Nuages

Je me demande comment l'herbe peut-elle bien vouloir rester accrocher au sol. Ne veut-elle pas découvrir le monde ? Rester planter ici, dans ce sol, dans cette école aux odeurs de sueur et de terreur. Mais ont-elles seulement le choix ? Moi, je l'ai et pourtant me voilà ! Ici, là, dans cette école aux odeurs de sueur et de terreur. 

Sa couleur, pourtant est resplendissante, brille de mille feu d'un vert aux teintes oubliés.

Je m'allonge dans cette herbe si molle et si délicate pour fixer les cieux, les nuages, le soleil, l'air. J'essai de regarder le soleil le plus longtemps qu'il m'est possible, mais seulement une minute après, mes yeux me brûlent et un point lumineux barre le centre de ma vision, je décide donc de compter les nuages.
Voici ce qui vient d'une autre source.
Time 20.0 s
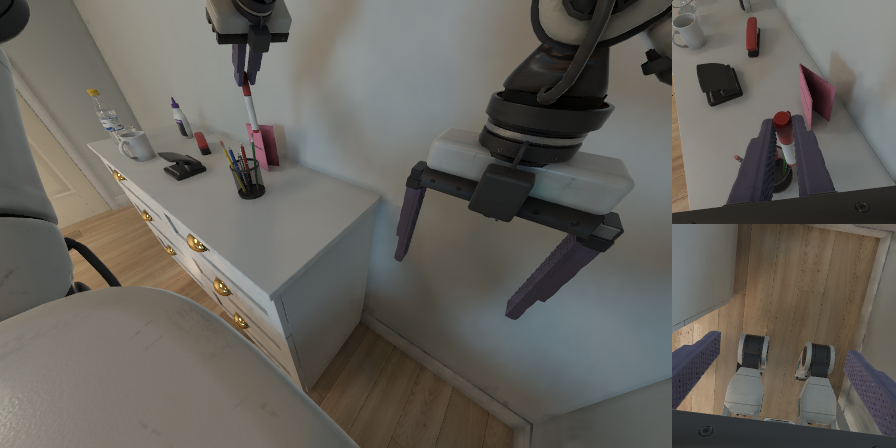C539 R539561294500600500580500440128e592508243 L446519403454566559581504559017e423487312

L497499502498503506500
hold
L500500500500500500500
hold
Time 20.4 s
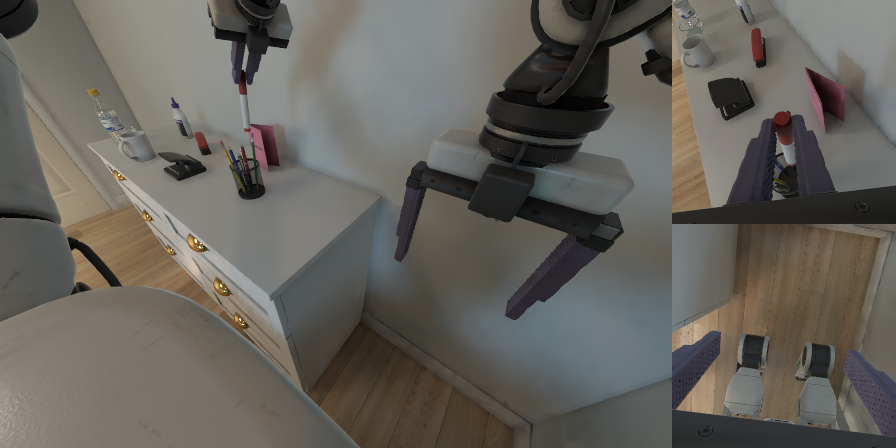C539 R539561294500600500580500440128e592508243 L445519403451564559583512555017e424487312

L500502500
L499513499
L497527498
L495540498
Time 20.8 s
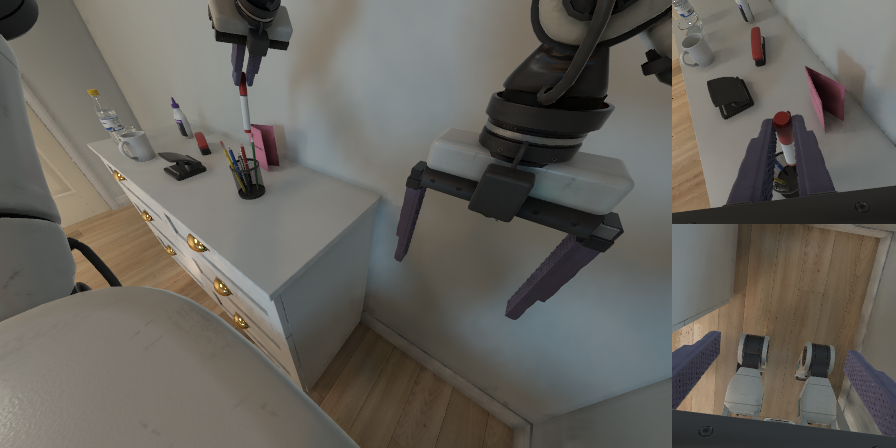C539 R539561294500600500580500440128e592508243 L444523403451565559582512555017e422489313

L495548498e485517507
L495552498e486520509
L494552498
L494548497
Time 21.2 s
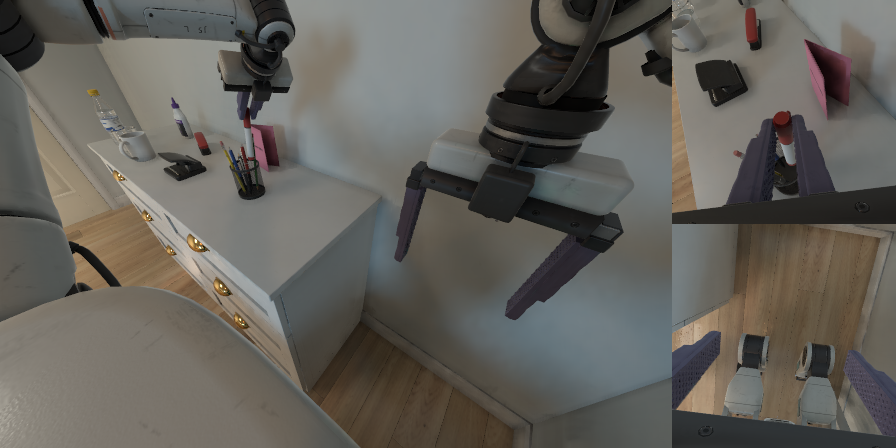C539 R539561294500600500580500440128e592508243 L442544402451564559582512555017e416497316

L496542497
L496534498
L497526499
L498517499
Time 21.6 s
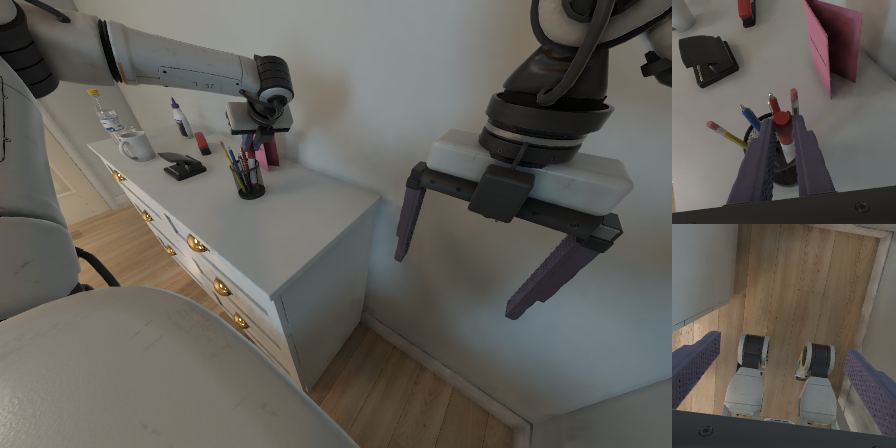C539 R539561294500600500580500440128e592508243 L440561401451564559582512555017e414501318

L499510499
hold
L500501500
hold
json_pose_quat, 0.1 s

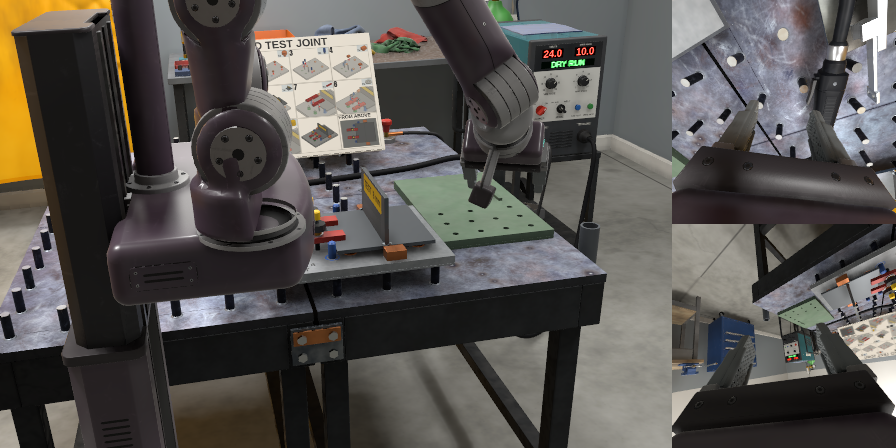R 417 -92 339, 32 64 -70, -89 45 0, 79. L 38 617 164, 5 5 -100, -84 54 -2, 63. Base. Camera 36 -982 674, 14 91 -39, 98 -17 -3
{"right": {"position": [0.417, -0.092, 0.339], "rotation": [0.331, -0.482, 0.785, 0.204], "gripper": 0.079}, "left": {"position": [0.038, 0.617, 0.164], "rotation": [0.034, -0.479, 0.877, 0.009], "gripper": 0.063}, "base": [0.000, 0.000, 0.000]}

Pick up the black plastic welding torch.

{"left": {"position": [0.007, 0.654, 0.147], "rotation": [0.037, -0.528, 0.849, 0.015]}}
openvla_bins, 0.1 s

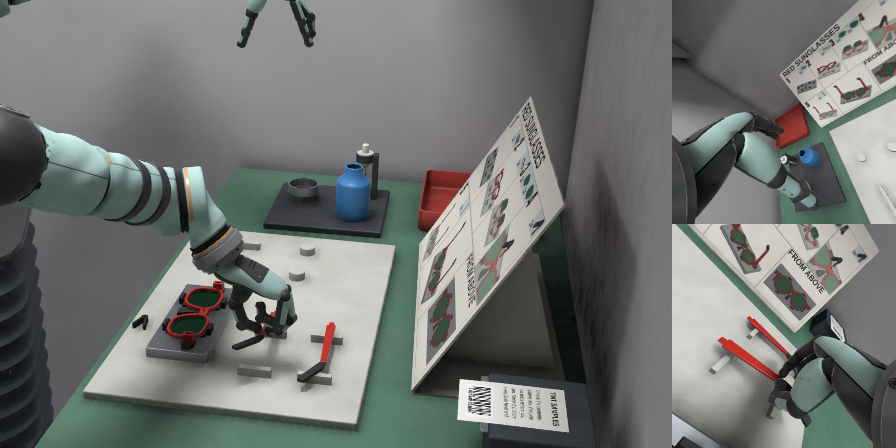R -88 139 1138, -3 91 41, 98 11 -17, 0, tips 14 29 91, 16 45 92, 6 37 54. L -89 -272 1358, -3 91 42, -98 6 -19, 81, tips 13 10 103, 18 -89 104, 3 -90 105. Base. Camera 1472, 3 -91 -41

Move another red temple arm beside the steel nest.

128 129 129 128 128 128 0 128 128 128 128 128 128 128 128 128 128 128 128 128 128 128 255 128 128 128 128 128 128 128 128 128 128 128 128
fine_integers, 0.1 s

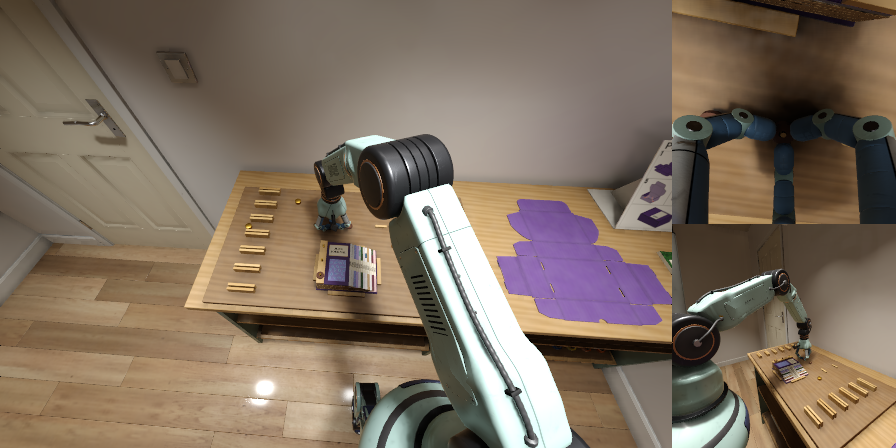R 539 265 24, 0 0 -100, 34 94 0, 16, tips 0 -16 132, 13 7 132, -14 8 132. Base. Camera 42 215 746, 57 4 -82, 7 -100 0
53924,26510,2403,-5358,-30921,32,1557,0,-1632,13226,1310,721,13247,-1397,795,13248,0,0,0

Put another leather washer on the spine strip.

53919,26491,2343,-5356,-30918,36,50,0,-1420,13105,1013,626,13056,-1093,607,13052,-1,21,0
Il sont blanc et forment des touffes mouvantes, indistinctes et amusantes, comme de la barbe à papa opaline. Ces petits êtres nuageux, qui pleurent quand l'envie leur en vient, qui deviennent gris sombre quand la colère les prend, avancent lentement comme hésitants de leur chemin. Je leurs imagine alors des formes qui ne signifient rien, leur imagine des histoires qui ne signifient rien.

Puis je ferme les yeux. La solitude réveille chaque cellule de ma peau, de mon être. Elle me fait voir ce que les autres ne veulent plus voir. La beauté. Je ne leurs en veut pas, après tout, ce qui m'est magnifique peut leur paraître hideux...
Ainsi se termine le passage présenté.